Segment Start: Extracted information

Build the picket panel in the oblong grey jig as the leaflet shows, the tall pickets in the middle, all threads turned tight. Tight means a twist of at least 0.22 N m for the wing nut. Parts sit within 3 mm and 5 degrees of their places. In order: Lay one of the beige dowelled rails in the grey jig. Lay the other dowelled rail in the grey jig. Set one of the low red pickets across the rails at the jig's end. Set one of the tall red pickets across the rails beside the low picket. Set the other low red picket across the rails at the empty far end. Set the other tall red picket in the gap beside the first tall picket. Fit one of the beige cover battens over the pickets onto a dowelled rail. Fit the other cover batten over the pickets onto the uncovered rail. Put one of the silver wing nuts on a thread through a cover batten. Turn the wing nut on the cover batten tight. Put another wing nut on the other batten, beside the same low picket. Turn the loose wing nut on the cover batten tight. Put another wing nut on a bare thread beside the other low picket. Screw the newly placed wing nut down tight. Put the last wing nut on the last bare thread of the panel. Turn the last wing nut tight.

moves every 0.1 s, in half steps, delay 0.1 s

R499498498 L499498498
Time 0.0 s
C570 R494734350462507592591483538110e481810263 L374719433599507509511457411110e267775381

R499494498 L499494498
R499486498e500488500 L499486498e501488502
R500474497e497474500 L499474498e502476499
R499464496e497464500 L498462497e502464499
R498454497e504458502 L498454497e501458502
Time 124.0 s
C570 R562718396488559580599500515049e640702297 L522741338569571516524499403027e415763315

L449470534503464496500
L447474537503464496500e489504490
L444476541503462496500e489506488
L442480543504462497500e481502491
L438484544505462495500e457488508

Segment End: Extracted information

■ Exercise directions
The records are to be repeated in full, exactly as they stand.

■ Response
Build the picket panel in the oblong grey jig as the leaflet shows, the tall pickets in the middle, all threads turned tight. Tight means a twist of at least 0.22 N m for the wing nut. Parts sit within 3 mm and 5 degrees of their places. In order: Lay one of the beige dowelled rails in the grey jig. Lay the other dowelled rail in the grey jig. Set one of the low red pickets across the rails at the jig's end. Set one of the tall red pickets across the rails beside the low picket. Set the other low red picket across the rails at the empty far end. Set the other tall red picket in the gap beside the first tall picket. Fit one of the beige cover battens over the pickets onto a dowelled rail. Fit the other cover batten over the pickets onto the uncovered rail. Put one of the silver wing nuts on a thread through a cover batten. Turn the wing nut on the cover batten tight. Put another wing nut on the other batten, beside the same low picket. Turn the loose wing nut on the cover batten tight. Put another wing nut on a bare thread beside the other low picket. Screw the newly placed wing nut down tight. Put the last wing nut on the last bare thread of the panel. Turn the last wing nut tight.

moves every 0.1 s, in half steps, delay 0.1 s

R499498498 L499498498
Time 0.0 s
C570 R494734350462507592591483538110e481810263 L374719433599507509511457411110e267775381

R499494498 L499494498
R499486498e500488500 L499486498e501488502
R500474497e497474500 L499474498e502476499
R499464496e497464500 L498462497e502464499
R498454497e504458502 L498454497e501458502
Time 124.0 s
C570 R562718396488559580599500515049e640702297 L522741338569571516524499403027e415763315

L449470534503464496500
L447474537503464496500e489504490
L444476541503462496500e489506488
L442480543504462497500e481502491
L438484544505462495500e457488508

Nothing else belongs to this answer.